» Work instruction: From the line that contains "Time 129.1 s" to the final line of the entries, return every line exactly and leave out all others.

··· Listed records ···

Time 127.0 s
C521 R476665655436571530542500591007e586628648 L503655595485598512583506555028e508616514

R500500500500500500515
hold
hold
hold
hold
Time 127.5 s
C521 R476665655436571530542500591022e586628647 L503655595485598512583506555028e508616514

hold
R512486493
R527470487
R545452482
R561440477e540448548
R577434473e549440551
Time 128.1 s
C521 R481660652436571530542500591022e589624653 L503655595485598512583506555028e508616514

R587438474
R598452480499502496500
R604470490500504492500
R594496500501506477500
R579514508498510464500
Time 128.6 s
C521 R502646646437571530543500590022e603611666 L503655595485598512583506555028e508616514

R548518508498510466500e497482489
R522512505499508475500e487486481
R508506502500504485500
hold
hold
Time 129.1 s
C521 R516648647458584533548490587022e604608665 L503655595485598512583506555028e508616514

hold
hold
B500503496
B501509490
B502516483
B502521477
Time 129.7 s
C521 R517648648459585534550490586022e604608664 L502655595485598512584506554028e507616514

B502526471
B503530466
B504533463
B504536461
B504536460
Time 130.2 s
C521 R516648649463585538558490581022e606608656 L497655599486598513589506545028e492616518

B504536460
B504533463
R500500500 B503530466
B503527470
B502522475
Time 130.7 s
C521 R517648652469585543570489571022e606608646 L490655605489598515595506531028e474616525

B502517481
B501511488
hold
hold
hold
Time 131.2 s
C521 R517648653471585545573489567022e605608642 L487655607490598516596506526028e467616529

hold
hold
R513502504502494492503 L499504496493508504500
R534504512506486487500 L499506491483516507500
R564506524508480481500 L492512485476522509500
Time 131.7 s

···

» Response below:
Time 129.1 s
C521 R516648647458584533548490587022e604608665 L503655595485598512583506555028e508616514

hold
hold
B500503496
B501509490
B502516483
B502521477
Time 129.7 s
C521 R517648648459585534550490586022e604608664 L502655595485598512584506554028e507616514

B502526471
B503530466
B504533463
B504536461
B504536460
Time 130.2 s
C521 R516648649463585538558490581022e606608656 L497655599486598513589506545028e492616518

B504536460
B504533463
R500500500 B503530466
B503527470
B502522475
Time 130.7 s
C521 R517648652469585543570489571022e606608646 L490655605489598515595506531028e474616525

B502517481
B501511488
hold
hold
hold
Time 131.2 s
C521 R517648653471585545573489567022e605608642 L487655607490598516596506526028e467616529

hold
hold
R513502504502494492503 L499504496493508504500
R534504512506486487500 L499506491483516507500
R564506524508480481500 L492512485476522509500
Time 131.7 s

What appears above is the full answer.